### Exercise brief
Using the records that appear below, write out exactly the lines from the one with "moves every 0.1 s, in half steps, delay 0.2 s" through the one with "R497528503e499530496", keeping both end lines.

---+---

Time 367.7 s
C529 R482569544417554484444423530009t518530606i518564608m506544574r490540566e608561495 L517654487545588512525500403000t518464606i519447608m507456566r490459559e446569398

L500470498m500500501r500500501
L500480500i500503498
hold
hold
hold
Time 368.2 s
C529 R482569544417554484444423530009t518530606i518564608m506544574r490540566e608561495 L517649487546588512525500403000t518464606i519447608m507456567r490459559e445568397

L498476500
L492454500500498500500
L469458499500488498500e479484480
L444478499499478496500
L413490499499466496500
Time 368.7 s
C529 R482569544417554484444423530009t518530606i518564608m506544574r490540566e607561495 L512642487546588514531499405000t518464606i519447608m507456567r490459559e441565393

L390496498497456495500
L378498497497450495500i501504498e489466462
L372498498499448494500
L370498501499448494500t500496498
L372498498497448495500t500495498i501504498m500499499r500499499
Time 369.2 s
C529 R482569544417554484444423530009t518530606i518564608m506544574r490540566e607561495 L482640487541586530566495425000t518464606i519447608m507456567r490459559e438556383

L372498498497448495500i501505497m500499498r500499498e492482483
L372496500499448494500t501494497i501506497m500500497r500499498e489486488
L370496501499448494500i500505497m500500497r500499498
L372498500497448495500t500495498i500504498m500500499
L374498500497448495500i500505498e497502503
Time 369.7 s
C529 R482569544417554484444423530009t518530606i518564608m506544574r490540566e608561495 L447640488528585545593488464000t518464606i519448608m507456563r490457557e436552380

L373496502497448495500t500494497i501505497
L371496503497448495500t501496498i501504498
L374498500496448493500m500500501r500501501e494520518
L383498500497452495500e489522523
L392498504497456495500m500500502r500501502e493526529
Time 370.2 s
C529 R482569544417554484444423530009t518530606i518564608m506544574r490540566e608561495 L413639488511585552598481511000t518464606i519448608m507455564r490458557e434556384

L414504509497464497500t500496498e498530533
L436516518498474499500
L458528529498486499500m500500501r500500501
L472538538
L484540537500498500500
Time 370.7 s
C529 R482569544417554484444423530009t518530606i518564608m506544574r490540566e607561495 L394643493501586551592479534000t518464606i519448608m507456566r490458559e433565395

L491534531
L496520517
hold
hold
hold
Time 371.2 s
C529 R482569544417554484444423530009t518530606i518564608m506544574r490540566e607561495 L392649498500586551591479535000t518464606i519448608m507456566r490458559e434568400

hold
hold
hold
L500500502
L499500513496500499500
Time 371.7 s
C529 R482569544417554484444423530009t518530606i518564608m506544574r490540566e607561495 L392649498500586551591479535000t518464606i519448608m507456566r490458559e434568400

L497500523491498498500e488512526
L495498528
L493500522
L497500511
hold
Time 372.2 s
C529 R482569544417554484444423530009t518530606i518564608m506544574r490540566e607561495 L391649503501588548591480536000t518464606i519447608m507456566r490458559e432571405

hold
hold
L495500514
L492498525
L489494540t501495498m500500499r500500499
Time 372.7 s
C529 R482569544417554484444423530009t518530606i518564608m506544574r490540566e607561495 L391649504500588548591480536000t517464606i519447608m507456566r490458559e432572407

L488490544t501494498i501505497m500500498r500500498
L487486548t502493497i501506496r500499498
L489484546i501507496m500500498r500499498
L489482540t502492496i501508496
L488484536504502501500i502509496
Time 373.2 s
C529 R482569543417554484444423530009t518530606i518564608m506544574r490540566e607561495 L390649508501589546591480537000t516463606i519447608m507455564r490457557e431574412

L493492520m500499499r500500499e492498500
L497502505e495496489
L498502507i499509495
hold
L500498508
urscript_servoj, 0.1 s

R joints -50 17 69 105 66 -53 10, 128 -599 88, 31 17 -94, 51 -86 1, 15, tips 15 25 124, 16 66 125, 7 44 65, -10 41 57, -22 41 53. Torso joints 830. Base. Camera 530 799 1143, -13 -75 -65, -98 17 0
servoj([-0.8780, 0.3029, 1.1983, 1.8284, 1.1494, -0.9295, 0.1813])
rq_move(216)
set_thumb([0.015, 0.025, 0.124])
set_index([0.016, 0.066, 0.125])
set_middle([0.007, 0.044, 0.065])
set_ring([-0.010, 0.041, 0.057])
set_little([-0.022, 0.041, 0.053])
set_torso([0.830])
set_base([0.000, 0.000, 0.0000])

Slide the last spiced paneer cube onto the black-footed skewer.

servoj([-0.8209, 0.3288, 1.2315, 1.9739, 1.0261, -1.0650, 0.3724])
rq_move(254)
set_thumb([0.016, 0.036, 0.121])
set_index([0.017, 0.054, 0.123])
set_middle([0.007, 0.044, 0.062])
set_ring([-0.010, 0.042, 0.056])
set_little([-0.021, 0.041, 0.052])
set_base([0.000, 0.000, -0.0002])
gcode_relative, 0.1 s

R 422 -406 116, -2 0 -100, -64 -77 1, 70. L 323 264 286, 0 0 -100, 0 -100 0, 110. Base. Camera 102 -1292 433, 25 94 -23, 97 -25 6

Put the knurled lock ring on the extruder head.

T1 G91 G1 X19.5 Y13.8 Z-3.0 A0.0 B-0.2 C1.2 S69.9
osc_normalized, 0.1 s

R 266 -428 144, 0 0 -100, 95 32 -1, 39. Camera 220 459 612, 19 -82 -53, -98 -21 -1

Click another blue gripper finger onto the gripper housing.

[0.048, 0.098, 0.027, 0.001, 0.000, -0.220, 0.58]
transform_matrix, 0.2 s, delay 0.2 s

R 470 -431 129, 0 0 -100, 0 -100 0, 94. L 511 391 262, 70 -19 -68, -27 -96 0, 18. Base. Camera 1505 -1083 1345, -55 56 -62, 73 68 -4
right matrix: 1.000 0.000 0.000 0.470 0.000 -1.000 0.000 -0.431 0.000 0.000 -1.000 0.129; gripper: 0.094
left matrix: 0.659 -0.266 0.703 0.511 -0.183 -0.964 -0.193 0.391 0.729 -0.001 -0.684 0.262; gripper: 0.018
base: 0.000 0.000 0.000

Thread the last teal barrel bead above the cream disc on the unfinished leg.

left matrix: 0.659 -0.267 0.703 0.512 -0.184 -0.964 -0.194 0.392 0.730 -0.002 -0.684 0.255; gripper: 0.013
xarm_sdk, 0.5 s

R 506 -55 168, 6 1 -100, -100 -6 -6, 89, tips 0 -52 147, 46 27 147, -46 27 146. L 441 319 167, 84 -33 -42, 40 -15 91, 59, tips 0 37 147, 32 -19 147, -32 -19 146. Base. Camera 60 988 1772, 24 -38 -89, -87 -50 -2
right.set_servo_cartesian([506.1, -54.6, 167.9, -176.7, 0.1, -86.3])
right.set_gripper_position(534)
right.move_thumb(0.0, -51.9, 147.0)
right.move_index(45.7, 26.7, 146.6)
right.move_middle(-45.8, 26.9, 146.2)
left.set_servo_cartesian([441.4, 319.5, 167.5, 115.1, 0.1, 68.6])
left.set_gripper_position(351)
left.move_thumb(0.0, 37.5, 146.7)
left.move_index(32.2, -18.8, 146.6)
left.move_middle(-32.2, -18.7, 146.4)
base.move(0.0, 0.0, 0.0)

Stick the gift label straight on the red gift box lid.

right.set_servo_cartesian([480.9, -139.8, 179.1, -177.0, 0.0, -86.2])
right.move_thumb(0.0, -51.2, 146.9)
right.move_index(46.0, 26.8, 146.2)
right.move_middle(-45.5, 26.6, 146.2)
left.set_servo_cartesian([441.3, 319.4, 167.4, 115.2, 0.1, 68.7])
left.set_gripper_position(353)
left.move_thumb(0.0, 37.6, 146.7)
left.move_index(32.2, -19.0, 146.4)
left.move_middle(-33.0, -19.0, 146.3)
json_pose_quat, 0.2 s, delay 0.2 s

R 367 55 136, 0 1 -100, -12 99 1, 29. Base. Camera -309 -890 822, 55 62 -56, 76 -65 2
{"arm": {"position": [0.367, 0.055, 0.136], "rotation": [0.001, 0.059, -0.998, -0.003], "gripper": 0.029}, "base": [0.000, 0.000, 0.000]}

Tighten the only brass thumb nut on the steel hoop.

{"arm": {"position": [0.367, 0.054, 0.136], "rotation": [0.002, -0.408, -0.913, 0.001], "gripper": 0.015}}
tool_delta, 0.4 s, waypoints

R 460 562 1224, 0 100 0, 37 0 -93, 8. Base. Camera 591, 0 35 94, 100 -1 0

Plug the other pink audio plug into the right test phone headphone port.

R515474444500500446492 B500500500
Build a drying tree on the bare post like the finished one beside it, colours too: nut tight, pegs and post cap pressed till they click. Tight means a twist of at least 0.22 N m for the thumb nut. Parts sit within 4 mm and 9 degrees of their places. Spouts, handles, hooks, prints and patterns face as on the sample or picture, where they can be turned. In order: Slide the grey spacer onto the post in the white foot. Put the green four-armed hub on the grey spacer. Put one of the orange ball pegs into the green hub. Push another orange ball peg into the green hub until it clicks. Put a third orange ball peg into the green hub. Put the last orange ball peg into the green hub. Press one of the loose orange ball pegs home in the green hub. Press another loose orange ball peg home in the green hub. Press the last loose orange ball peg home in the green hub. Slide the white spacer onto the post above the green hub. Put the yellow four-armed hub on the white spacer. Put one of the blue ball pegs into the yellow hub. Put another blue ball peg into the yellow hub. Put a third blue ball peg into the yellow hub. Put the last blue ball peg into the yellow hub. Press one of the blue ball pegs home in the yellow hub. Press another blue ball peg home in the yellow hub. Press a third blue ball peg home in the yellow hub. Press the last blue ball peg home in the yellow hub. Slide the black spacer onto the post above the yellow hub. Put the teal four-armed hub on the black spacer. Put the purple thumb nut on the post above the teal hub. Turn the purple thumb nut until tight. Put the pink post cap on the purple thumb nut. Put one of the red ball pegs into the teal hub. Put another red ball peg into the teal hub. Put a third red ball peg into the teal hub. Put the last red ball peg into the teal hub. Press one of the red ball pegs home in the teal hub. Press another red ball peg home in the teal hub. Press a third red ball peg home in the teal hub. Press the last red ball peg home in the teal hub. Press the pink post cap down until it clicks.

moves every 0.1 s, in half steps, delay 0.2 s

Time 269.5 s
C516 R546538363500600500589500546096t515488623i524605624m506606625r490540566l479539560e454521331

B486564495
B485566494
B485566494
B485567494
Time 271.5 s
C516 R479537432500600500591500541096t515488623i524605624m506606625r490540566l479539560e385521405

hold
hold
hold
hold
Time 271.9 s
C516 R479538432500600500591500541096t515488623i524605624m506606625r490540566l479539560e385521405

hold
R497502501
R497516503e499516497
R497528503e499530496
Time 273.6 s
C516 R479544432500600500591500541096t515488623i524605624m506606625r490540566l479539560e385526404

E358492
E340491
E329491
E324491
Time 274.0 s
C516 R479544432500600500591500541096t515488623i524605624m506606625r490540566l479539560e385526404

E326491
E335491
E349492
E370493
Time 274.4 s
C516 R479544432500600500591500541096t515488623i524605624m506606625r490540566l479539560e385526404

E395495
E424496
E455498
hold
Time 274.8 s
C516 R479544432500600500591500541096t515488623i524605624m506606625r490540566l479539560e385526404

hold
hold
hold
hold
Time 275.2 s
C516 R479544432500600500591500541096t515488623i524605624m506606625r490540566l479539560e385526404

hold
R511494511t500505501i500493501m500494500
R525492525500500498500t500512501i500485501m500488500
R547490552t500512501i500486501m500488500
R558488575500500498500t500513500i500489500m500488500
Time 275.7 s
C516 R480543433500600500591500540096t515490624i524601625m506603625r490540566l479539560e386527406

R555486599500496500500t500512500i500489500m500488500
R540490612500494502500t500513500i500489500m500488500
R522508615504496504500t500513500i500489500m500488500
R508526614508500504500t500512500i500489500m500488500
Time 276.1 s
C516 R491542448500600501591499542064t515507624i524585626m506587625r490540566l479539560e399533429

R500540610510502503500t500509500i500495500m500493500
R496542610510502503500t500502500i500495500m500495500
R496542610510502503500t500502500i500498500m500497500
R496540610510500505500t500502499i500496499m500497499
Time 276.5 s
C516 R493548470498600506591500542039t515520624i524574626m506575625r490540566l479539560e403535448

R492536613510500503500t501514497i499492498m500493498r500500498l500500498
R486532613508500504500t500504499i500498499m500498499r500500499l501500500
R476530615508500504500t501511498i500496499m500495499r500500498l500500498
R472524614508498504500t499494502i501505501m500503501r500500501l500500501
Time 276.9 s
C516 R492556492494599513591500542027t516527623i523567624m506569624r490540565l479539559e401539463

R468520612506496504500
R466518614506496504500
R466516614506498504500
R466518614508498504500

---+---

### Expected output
moves every 0.1 s, in half steps, delay 0.2 s

Time 269.5 s
C516 R546538363500600500589500546096t515488623i524605624m506606625r490540566l479539560e454521331

B486564495
B485566494
B485566494
B485567494
Time 271.5 s
C516 R479537432500600500591500541096t515488623i524605624m506606625r490540566l479539560e385521405

hold
hold
hold
hold
Time 271.9 s
C516 R479538432500600500591500541096t515488623i524605624m506606625r490540566l479539560e385521405

hold
R497502501
R497516503e499516497
R497528503e499530496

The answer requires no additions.